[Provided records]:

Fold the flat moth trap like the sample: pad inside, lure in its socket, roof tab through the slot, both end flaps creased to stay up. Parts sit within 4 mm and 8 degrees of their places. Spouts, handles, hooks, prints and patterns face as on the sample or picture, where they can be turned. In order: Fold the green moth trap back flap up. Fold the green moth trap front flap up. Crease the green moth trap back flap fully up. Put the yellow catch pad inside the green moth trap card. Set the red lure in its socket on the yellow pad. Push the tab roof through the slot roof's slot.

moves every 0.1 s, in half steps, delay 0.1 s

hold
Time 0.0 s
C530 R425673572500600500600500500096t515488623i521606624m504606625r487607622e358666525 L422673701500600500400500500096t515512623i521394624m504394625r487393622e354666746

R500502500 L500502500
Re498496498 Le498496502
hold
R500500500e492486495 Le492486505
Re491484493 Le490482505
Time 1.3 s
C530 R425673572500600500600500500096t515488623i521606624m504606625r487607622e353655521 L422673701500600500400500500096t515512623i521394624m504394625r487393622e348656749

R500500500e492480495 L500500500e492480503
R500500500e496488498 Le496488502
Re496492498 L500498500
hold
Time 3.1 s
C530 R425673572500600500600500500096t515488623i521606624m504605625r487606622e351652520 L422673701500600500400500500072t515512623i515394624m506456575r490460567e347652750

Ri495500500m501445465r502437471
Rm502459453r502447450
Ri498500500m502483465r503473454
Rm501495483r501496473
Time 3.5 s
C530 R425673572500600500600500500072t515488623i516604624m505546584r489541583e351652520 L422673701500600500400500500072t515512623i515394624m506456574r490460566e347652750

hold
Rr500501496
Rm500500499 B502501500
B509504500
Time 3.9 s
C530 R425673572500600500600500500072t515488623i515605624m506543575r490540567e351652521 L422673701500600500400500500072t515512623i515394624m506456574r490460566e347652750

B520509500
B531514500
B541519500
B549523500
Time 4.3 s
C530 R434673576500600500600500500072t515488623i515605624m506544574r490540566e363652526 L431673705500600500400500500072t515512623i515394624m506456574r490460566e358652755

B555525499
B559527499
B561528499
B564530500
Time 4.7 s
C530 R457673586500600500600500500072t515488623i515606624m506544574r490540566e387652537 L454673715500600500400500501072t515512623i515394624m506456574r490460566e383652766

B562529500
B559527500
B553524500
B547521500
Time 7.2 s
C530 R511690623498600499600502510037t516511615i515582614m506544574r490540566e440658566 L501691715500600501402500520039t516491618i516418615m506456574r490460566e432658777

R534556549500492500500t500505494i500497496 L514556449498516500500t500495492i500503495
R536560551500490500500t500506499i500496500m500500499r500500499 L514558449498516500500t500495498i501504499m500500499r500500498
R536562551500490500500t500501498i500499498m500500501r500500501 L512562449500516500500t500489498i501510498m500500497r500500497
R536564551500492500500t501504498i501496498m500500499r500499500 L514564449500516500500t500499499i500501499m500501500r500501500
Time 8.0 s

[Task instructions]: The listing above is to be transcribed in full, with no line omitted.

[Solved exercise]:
Fold the flat moth trap like the sample: pad inside, lure in its socket, roof tab through the slot, both end flaps creased to stay up. Parts sit within 4 mm and 8 degrees of their places. Spouts, handles, hooks, prints and patterns face as on the sample or picture, where they can be turned. In order: Fold the green moth trap back flap up. Fold the green moth trap front flap up. Crease the green moth trap back flap fully up. Put the yellow catch pad inside the green moth trap card. Set the red lure in its socket on the yellow pad. Push the tab roof through the slot roof's slot.

moves every 0.1 s, in half steps, delay 0.1 s

hold
Time 0.0 s
C530 R425673572500600500600500500096t515488623i521606624m504606625r487607622e358666525 L422673701500600500400500500096t515512623i521394624m504394625r487393622e354666746

R500502500 L500502500
Re498496498 Le498496502
hold
R500500500e492486495 Le492486505
Re491484493 Le490482505
Time 1.3 s
C530 R425673572500600500600500500096t515488623i521606624m504606625r487607622e353655521 L422673701500600500400500500096t515512623i521394624m504394625r487393622e348656749

R500500500e492480495 L500500500e492480503
R500500500e496488498 Le496488502
Re496492498 L500498500
hold
Time 3.1 s
C530 R425673572500600500600500500096t515488623i521606624m504605625r487606622e351652520 L422673701500600500400500500072t515512623i515394624m506456575r490460567e347652750

Ri495500500m501445465r502437471
Rm502459453r502447450
Ri498500500m502483465r503473454
Rm501495483r501496473
Time 3.5 s
C530 R425673572500600500600500500072t515488623i516604624m505546584r489541583e351652520 L422673701500600500400500500072t515512623i515394624m506456574r490460566e347652750

hold
Rr500501496
Rm500500499 B502501500
B509504500
Time 3.9 s
C530 R425673572500600500600500500072t515488623i515605624m506543575r490540567e351652521 L422673701500600500400500500072t515512623i515394624m506456574r490460566e347652750

B520509500
B531514500
B541519500
B549523500
Time 4.3 s
C530 R434673576500600500600500500072t515488623i515605624m506544574r490540566e363652526 L431673705500600500400500500072t515512623i515394624m506456574r490460566e358652755

B555525499
B559527499
B561528499
B564530500
Time 4.7 s
C530 R457673586500600500600500500072t515488623i515606624m506544574r490540566e387652537 L454673715500600500400500501072t515512623i515394624m506456574r490460566e383652766

B562529500
B559527500
B553524500
B547521500
Time 7.2 s
C530 R511690623498600499600502510037t516511615i515582614m506544574r490540566e440658566 L501691715500600501402500520039t516491618i516418615m506456574r490460566e432658777

R534556549500492500500t500505494i500497496 L514556449498516500500t500495492i500503495
R536560551500490500500t500506499i500496500m500500499r500500499 L514558449498516500500t500495498i501504499m500500499r500500498
R536562551500490500500t500501498i500499498m500500501r500500501 L512562449500516500500t500489498i501510498m500500497r500500497
R536564551500492500500t501504498i501496498m500500499r500499500 L514564449500516500500t500499499i500501499m500501500r500501500
Time 8.0 s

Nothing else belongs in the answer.